Thursday 16 February 2012

Passing the Buck


I love to play poker!  Can you imagine my excitement when I learned that the phrase “passing the buck” started as a poker term?  In current poker practices there is a “dealer button” which is put in front of the person who chooses the game and deals the cards.  In frontier days, they often used a buckhorn handled knife (or “buck”) to indicate the dealer.  If you “passed the buck” you were absolving yourself of the responsibility for making the decision about what game would be played and were letting someone else do the shuffling and dealing.

Harry S. Trueman had the famous sign on his desk; “the buck stops here.”  This meant that when a situation came his way, he would take the responsibility to make a decision and “deal” with the issue.

Here’s Todd’s challenge of the day:  write down the names of everyone in the store.  When a customer wants to return something outside (or in a grey-area) of your return policy, where does the buck stop?  When a good client asks for a discount, where does the buck stop?  When a client asks a technical question about a gemstone or jewellery, where does the buck stop?  How much “passing the buck” happens in your store?

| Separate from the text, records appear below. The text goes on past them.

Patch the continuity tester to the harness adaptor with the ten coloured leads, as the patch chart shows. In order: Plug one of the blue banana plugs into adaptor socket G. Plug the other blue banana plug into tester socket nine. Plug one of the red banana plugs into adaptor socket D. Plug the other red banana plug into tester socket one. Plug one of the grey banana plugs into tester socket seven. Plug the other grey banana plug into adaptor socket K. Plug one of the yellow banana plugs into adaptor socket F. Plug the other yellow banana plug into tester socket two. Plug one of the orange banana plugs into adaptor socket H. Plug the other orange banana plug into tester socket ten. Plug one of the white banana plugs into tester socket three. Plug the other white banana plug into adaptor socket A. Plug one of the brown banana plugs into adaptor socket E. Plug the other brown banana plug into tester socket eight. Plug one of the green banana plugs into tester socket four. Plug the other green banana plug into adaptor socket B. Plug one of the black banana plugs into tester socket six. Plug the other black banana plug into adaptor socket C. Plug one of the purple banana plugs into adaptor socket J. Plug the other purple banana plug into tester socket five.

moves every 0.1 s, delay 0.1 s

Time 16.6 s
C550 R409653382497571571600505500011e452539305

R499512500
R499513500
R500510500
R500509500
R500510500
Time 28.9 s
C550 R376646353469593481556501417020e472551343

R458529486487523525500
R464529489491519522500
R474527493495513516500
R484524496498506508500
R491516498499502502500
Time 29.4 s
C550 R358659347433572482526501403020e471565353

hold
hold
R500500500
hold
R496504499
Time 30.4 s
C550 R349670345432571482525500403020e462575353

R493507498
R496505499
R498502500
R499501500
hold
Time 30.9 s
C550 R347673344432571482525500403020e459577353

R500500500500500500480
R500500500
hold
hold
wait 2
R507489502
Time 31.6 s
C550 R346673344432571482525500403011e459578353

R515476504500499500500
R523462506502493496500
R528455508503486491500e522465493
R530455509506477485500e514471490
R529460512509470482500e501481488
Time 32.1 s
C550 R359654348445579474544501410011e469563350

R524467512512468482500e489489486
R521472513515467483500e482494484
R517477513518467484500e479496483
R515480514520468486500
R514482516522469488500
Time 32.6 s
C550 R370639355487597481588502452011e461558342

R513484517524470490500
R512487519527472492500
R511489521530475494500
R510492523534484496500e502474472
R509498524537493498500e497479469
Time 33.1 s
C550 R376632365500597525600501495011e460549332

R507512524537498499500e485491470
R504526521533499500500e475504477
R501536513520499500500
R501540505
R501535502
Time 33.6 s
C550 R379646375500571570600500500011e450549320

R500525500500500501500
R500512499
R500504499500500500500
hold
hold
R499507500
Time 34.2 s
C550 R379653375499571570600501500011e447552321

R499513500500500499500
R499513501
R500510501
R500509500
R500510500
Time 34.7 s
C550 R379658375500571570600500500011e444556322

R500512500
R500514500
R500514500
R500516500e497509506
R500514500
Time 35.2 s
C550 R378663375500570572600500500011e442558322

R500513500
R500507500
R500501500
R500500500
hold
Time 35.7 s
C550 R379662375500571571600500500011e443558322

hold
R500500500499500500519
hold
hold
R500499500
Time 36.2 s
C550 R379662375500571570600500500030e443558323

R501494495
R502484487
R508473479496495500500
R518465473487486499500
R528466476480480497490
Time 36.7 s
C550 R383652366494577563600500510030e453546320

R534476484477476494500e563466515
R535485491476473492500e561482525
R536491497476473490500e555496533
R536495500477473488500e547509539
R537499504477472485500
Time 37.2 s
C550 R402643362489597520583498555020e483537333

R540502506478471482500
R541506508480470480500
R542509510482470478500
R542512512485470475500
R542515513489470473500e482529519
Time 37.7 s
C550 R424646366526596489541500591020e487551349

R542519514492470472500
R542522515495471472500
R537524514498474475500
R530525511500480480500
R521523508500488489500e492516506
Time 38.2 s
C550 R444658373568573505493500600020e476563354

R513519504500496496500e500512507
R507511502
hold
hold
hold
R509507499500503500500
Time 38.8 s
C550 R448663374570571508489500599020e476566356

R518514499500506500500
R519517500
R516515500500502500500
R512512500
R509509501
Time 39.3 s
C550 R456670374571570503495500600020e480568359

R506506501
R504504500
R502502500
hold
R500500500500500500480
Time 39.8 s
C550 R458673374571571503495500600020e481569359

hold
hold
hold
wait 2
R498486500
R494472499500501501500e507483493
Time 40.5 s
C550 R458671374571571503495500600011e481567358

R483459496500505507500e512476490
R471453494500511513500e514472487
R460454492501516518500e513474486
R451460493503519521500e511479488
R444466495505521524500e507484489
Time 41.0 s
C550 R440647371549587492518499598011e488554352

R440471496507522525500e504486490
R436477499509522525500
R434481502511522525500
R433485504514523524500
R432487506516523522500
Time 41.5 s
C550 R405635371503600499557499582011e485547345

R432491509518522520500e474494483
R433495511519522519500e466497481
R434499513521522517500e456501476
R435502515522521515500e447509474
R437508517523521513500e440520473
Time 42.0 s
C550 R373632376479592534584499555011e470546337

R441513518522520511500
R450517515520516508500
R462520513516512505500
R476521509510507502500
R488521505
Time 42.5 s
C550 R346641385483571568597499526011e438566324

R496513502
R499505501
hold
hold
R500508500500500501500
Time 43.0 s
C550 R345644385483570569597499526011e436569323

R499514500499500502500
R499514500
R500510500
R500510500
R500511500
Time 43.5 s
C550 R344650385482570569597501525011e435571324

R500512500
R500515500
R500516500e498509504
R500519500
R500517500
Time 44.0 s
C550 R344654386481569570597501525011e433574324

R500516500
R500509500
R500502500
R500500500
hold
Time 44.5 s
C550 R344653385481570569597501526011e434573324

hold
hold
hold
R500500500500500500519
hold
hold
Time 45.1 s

If the buck sometimes stops with someone other than the owner, then congratulations, you have achieved LEVERAGE.  If the buck always gets passed to the owner, then you as a owner are a PRACTITIONER.  If you have leverage, you can go on vacation.  If you’re a practitioner, you lose business when you leave the store. 

Leverage can be gained through key-persons, through well-defined policies and procedures and through affiliation.  Train and authorize staff to take ownership of problems that come along.  Let them make mistakes, correct and redirect.  If your policies and practices are well-defined and articulated to staff, then they’ll know what to do under more circumstances.  Belonging to a buying-group, the CJA, service groups, BBB and/or Chamber of Commerce gives you a platform for developing your practices and policies.

Staffers: if you feel that you are ill equipped to handle certain circumstances, open a dialog with your owner or manager.  Nobody enjoys saying to a client, “gee, I don’t know, I’ll go get Janet, maybe she’ll know.”  That’s passing the buck!  If you are doing this business as more than just a job, you want to be seen as competent in the eyes of your clients.